You know what the difference is, trying to act otherwise is just being obtuse.
How is this different from a human doing an impersonation?
Laticauda@lemmy.ca 1 year ago
TheGrandNagus@lemmy.world 1 year ago
Can you seriously not answer that question yourself?
tillimarleen@feddit.de 1 year ago
well, you seem to have trouble doing it
stopthatgirl7@kbin.social 1 year ago
You could say it’s not, which means in US law at least, it’s settled and they could be sued.
echodot@feddit.uk 1 year ago
There was a difference between complete duplication and impersonation for the purposes of satire.
Fordiman@programming.dev 1 year ago
Largely? The lack of convincing emotional range.
RizzRustbolt@lemmy.world 1 year ago
Can’t fake timbre.
photonic_sorcerer@lemmy.dbzer0.com 1 year ago
Because it can be done fast, reliably and at scale.
ArmokGoB@lemmy.dbzer0.com 1 year ago
Our entire society would collapse if we couldn’t do things fast, reliably, and at scale.
idiomaddict@feddit.de 1 year ago
Yes, but if “things” is replaced by scamming artists, that’s a shitty soxiety
ArmokGoB@lemmy.dbzer0.com 1 year ago
Artists aren’t being scammed.
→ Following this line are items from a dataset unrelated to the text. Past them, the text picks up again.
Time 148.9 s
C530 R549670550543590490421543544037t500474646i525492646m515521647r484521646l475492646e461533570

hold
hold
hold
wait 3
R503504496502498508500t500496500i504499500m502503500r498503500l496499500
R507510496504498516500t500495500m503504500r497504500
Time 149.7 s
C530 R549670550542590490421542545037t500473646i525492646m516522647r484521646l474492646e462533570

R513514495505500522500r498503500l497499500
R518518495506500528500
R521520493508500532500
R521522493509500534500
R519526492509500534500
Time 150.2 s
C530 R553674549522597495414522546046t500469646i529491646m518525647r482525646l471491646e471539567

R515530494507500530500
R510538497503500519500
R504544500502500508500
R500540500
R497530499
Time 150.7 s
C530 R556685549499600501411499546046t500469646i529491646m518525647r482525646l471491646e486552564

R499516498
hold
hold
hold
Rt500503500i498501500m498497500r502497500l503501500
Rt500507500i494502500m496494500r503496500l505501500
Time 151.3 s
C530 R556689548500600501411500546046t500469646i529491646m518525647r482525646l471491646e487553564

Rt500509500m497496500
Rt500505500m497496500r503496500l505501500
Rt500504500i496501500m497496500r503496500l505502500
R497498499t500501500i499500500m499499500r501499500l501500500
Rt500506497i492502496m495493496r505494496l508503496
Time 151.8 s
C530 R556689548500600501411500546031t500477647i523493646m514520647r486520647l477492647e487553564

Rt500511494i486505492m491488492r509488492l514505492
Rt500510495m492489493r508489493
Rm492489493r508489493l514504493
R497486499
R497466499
They’re being replaced by automated systems. It’s the same thing that happened to weavers and glassblowers. The issue isn’t that their job is being automated. It’s that people replaced by automation aren’t compensated. Blame the game, not the players.
BraveSirZaphod@kbin.social 1 year ago
I don't think it's a particularly mentally challenging concept to understand that we're not upset about the general concept of doing things at scale, and that it depends on what the thing in question is.
For instance, you'd probably not be terribly upset about me randomly approaching you on the street once - mildly annoyed at most. You'd probably be much more upset if I followed you around 24/7 every time you entered a public space and kept badgering you.
photonic_sorcerer@lemmy.dbzer0.com 1 year ago
Yes, but this is a new tool with new implications.
cloudy1999@sh.itjust.works 1 year ago
This, and it’s not a human. All these analogies trying to liken a learning algorithm to a learning human are not correct. An LLM is not a human.